Artikel 26 internationaal haags privaatrecht
Lijfsdwang, hetzij als middel van executie, hetzij als middel tot bewaring van rechten, kan in burgerlijke of handelszaken niet worden toegepast op de vreemdelingen behorende tot een der verdragsluitende Staten, in de gevallen waarin tegen de eigen onderdanen geen lijfsdwang is toegelaten.
Een feit, dat door een persoon, die als onderdaan in dat land woonplaats heeft, kan worden ingeroepen om ontslag uit de lijfsdwang te verkrijgen, moet hetzelfde gevolg hebben ten voordele van de onderdaan van een verdragsluitende Staat, zelfs als dit feit in den vreemde heeft plaats gehad.

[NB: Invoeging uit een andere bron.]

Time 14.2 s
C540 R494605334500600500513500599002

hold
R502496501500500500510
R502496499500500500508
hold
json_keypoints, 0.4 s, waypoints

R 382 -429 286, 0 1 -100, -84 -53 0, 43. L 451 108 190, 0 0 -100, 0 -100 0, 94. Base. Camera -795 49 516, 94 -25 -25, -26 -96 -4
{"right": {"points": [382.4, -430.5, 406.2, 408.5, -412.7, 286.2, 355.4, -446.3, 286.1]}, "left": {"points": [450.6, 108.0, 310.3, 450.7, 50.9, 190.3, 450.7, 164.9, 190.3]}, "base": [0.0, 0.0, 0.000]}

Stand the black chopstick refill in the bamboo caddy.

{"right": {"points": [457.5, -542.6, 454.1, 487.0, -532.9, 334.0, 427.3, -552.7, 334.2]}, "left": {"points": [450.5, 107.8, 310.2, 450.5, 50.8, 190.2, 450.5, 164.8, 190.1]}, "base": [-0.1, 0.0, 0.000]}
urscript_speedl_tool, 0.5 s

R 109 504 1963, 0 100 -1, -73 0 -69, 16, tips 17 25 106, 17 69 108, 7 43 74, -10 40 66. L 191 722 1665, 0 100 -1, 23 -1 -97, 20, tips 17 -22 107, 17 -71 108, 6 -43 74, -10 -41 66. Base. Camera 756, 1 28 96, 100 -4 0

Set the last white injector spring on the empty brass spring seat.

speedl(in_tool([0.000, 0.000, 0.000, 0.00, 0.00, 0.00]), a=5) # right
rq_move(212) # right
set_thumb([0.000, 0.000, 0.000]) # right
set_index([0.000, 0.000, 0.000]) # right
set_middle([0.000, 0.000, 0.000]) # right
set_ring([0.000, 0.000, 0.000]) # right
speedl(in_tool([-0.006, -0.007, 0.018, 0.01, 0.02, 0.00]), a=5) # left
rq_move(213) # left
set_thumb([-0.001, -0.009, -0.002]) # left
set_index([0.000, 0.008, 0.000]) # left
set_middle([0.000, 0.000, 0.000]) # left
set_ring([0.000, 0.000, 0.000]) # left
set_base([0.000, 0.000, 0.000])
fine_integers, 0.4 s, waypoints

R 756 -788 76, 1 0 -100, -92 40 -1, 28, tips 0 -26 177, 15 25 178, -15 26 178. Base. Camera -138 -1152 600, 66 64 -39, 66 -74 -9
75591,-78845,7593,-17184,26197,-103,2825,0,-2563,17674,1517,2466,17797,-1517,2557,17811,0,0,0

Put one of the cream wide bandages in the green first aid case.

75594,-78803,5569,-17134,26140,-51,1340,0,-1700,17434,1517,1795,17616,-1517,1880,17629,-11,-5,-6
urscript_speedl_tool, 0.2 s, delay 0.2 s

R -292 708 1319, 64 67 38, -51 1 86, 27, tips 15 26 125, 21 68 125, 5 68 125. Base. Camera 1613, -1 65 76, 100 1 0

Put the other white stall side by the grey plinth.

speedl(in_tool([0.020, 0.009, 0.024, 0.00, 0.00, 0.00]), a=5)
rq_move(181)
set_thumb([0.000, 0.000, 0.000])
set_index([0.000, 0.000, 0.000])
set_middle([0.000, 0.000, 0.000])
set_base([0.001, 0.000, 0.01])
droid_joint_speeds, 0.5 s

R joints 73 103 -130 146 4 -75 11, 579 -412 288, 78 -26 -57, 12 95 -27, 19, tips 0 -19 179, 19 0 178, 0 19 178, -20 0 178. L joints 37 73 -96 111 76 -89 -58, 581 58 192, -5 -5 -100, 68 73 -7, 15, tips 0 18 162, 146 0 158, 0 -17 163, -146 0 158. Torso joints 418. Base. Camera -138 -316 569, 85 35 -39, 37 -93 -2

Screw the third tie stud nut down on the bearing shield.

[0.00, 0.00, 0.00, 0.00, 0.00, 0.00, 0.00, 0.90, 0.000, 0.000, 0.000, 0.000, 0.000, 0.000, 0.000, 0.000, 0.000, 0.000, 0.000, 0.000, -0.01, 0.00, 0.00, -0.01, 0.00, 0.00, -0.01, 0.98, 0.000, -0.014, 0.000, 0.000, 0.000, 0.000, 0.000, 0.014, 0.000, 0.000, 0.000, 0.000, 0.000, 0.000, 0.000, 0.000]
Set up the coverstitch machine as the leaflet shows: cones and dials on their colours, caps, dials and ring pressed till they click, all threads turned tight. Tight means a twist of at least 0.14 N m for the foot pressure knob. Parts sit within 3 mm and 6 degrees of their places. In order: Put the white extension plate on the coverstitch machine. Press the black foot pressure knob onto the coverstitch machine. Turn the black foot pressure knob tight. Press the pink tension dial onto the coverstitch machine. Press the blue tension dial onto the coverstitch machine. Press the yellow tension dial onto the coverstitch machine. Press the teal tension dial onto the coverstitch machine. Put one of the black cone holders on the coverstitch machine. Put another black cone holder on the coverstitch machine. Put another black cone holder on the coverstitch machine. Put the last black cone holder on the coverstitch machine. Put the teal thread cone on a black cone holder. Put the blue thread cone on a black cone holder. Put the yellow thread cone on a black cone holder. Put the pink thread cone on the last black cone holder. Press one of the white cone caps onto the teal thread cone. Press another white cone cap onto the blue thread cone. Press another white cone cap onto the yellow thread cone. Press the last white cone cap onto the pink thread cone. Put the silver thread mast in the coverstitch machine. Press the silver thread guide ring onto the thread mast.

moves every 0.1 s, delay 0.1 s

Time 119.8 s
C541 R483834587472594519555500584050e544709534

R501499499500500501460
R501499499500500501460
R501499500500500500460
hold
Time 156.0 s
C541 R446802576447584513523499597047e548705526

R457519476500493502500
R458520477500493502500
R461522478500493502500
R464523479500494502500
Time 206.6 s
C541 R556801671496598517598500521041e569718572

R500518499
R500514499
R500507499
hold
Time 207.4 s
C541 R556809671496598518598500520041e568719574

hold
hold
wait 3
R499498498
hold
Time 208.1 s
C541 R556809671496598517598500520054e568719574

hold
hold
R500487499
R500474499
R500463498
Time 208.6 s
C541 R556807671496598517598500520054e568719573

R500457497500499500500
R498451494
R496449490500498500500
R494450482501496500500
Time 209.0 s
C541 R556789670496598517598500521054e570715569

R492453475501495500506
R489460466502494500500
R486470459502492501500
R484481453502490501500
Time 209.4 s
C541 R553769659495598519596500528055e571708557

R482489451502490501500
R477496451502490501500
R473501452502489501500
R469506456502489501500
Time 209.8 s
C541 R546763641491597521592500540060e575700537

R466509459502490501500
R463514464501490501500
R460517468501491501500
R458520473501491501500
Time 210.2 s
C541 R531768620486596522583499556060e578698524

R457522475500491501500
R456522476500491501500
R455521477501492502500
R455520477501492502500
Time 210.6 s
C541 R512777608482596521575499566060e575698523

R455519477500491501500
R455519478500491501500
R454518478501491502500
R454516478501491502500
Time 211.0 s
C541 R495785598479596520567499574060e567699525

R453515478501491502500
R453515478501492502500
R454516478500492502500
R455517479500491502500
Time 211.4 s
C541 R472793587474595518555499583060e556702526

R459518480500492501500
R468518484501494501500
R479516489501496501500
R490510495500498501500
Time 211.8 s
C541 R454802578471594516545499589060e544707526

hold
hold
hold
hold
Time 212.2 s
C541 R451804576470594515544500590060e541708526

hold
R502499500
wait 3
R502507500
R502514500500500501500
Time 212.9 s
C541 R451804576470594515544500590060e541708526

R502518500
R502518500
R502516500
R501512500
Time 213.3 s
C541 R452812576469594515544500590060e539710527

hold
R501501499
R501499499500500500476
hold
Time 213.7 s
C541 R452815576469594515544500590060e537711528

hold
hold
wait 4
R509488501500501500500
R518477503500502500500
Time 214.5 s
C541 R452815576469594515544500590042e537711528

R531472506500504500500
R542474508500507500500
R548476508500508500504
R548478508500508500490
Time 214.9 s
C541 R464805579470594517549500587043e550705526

Lijfsdwang is het gevangen nemen (het in bewaring houden van het lichaam) van  schuldenaar om hem te dwingen aan de veroordeling van een rechterlijke uitspraak te voldoen. Lijfsdwang is gijzeling en strikt persoonlijk,  kan alleen op natuurlijke personen worden toegepast die voor zichzelf handelen. Dus niet tegen natuurlijke personen die als bestuurder van een vennootschap optreden.

Lijfsdwang ziet men in juridische kringen niet als straf maar puur als drukmiddel, een laatste middel als de dwangsom  niet mogelijk is.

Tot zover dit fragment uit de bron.